Illinois recently amended its Personal Information Protection Act (IPIPA), and the changes take effect January 1, 2017. The amendments make significant changes to the IPIPA that affect any entity that deals with nonpublic personal information. In particular, the new IPIPA includes new disclosure requirements for wide categories of information, and failure to comply with the IPIPA could potentially lead to penalties for unwary businesses. Key changes to the IPIPA include the following:
- Broader Definition of Personally Identifiable Information. The amended IPIPA broadens its definition of personally identifiable information (PII), adding four new categories of PII to already established ones such as Social Security numbers and account numbers. For three of these new categories to qualify as PII, they must be disclosed in conjunction with an individual’s first name or initial and last name. These are: (1) health insurance information, (2) medical information and (3) biometric data. The fourth category is new to Illinois: an individual’s online username and password or security question combinations, if these combinations are disclosed in a manner that would permit access to an online account. These changes are spurred by the realization that consumers are increasingly submitting and storing personal information online, including health information, and, unfortunately, often using the same usernames, passwords and security questions. This expanded definition will likely result in an increased number of data breaches under the law.
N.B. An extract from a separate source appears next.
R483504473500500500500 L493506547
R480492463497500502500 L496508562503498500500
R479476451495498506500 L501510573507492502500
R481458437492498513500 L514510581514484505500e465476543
- New Provision Regarding Notification of Breach of Username Information. In the event of a breach involving username and password/security question combinations, the amended IPIPA directs the data collector to provide notice to anyone whose data has been compromised and advise them to promptly change his or her username, password and/or security question(s). Notification procedures for breaches involving other types of PII remain largely unchanged.
- Security Requirements for Illinois Data Collectors. The new IPIPA also implements new requirements for data collectors storing PII of Illinois residents. It requires that data collectors maintain “reasonable security measures” to protect those records from unauthorized access. It also requires all contracts for the disclosure of Illinois residents’ PII maintained by a data collector (for example, contracts with vendors of the data collector) to include a provision requiring the recipient of that information to implement reasonable security measures to protect the PII.
Importantly, the IPIPA provides no guidance as to what is meant by “reasonable security measures.” However, as noted in a recent report by California’s attorney general, federal and state agencies around the country have offered guidance on what constitutes reasonable data security. Generally, this requires a risk management approach focused on continuous identification and assessment of risks, implementation of controls and monitoring of those controls’ effectiveness.
- Safe Harbor for Compliance with Federal Law. Finally, the amended IPIPA creates several safe harbors for companies that are in compliance with other federal laws. First, it expressly states that a data collector subject to and in compliance with the standards set out by the federal Gramm-Leach-Bliley Act (which generally applies to financial institutions) is also in compliance with IPIPA. Second, it provides that an entity subject to and in compliance with the federal Health Insurance Portability and Accountability Act’s privacy and security standards is also in compliance with the IPIPA, so long as the entity meets its reporting obligations under both Acts. Third, it generally states that if a data collector is in compliance with any state or federal law setting higher standards than the IPIPA, it also is in compliance with the IPIPA.